O arquiteto Charles Jenks localizou o fim da arquitetura modernista às 15h32 do dia 15 de junho de 1972. Foi o momento do fim da implosão do infame conjunto habitacional de Pruitt-Igoe, projetado por Minoru Yamasaki (o mesmo das torres gêmeas), em St. Louis, nos EUA. Desconectado da cidade, em menos de 20 anos, ele havia se tornado violento, inseguro e obsoleto.
Na mesma época, no Brasil, estávamos a pleno vapor no planejamento e construção de cidades centradas no uso dos automóveis. Em São Paulo, na década de 1970, erigimos o Minhocão e começamos a construir os conjuntos de Cidade Tiradentes, distantes 35 km do centro.
Até hoje, num mundo que discute fontes renováveis, transporte coletivo e mobilidade ativa, as idiossincrasias brasileiras são o reflexo de avanços e retrocessos na nossa visão das cidades.
Mas nós também temos nosso marco urbanístico, que está completando 10 anos: a demolição do elevado da Perimetral, no Rio de Janeiro, entre o final de 2013 e o início de 2014. Trata-se de uma daquelas raras ações que desafiam o urbanismo predatório que privilegia a circulação em detrimento da qualidade dos lugares.
A Perimetral veio abaixo graças a uma conjunção de circunstâncias. Foi a época da Copa e das Olimpíadas. Havia dinheiro federal, havia apoio estadual e havia a vontade política municipal. A cidade ficou em polvorosa durante meses, o trânsito parecia não ter solução com o fechamento de um seus principais eixos rodoviários, o dinheiro acabou, mas o monstrengo veio abaixo.
Apesar de todos os problemas atuais do Rio de Janeiro, o centro da cidade ganhou a possibilidade de uma requalificação que seria impossível sem o fim da Perimetral. A praça Mauá se reconectou à cidade, abrindo seus pontos turísticos de várias períodos históricos, desde o MAR (Museu de Arte do Rio) até o Museu do Amanhã, passando pelo que já foi o maior arranha-céu do Brasil, o edifício A Noite, que deve ser reformado. O VLT leva milhares de pessoas sem barulho pela avenida Rio Branco até a rodoviária. O porto ganhou um novo layout e respiro. O Valongo, a Pedra do Sal e outros patrimônios culturais cariocas ganharam visibilidade. Apesar das opiniões em contrário, o fim do megaviaduto não significou o fim da circulação pela orla.
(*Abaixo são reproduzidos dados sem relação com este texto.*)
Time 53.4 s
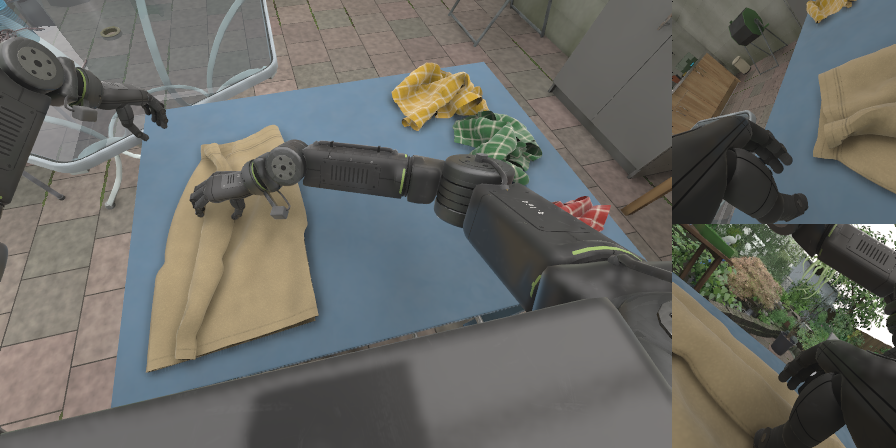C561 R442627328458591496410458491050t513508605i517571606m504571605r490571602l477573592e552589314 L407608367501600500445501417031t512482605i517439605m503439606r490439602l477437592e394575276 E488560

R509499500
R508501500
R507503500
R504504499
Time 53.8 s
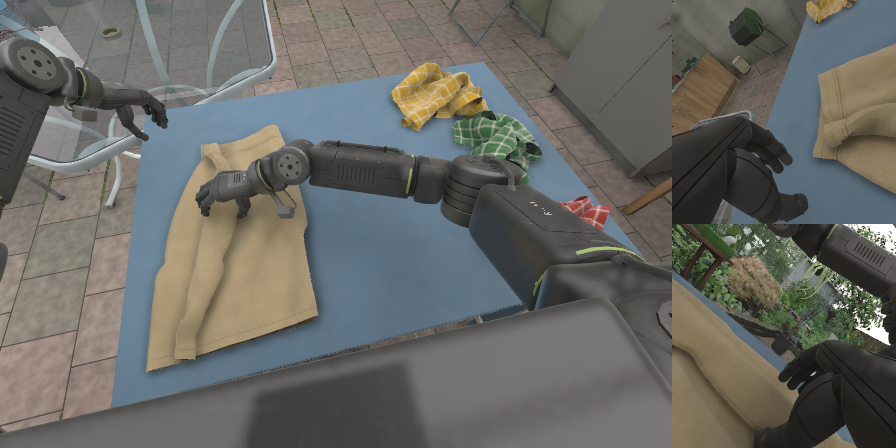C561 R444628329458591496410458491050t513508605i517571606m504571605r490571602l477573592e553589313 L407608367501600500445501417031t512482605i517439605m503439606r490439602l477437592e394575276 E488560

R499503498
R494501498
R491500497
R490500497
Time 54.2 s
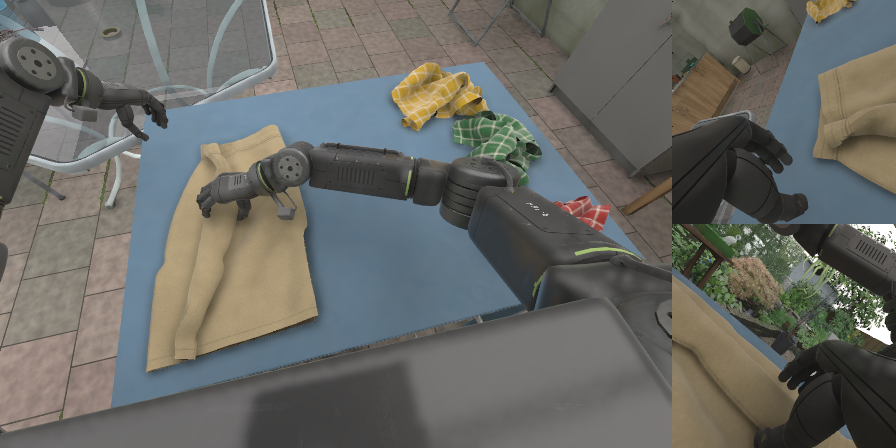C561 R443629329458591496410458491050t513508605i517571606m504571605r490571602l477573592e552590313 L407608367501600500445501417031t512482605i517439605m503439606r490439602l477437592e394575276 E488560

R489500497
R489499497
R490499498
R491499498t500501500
Sim, o Porto Maravilha precisou usar dinheiro da Caixa Econômica Federal para existir, a gestão privada não deu certo, mas há que se saudar a coragem de demolir uma estrutura que durante décadas jogou sua sombra sobre a cidade, matou o Mercado Municipal da praça XV e cindiu o centro, repetindo e aprofundando o que já havia acontecido com a inauguração da avenida Presidente Vargas na década de 1940.
Falando em efemérides, se o Rio comemora os 10 anos da demolição da Perimetral, São Paulo não tem razões para se gabar dos 50 anos da construção do Minhocão sem ter resolvido o problema de uma das nossas maiores cicatrizes urbanas.
O lindo uso que as pessoas fazem do elevado aos finais de semana mostra um desejo de reocupação dos espaços públicos de São Paulo. Mas a ausência de uma discussão inteligente e corajosa nos leva de volta à década de 1970. Não é possível que não haja projetos que retirem a estrutura e mantenham a esperança de um lugar de encontros e fruição no centro. O Minhocão esconde a praça Marechal Deodoro, mantém sombra e umidade eternas sobre os negócios que minguam, maltrata os ouvidos e pulmões dos moradores. Se vamos olhar para frente, precisamos olhar para o nível do chão.
Surpreendentemente, a prefeitura anunciou o plano de estudar uma linha de VLT no centro. Apesar de parecer mais um balão de ensaio de fim de mandato, pode até ajudar a discutir o fim do Minhocão, oferecendo alternativas de circulação que combinam com a manutenção da vitalidade urbana.
Vale a pena olhar para o aniversário de demolição da Perimetral não só como um marco do urbanismo brasileiro, mas como uma inspiração. Viadutos podem vir abaixo sem que isso decrete o fim das cidades, ao contrário. Aconteceu em Portland, São Francisco, Boston e na Coreia do Sul, com o rei dos viadutos, o Cheonggyecheon. Em pleno centro de Seul, a demolição deu lugar a um espaço público de qualidade, diminuiu a temperatura média e hoje os críticos se calam diante do colapso que não houve.
O fim dos viadutos, se bem planejado, pode marcar o início de novas possibilidades econômicas e sociais. O Minhocão está na fila.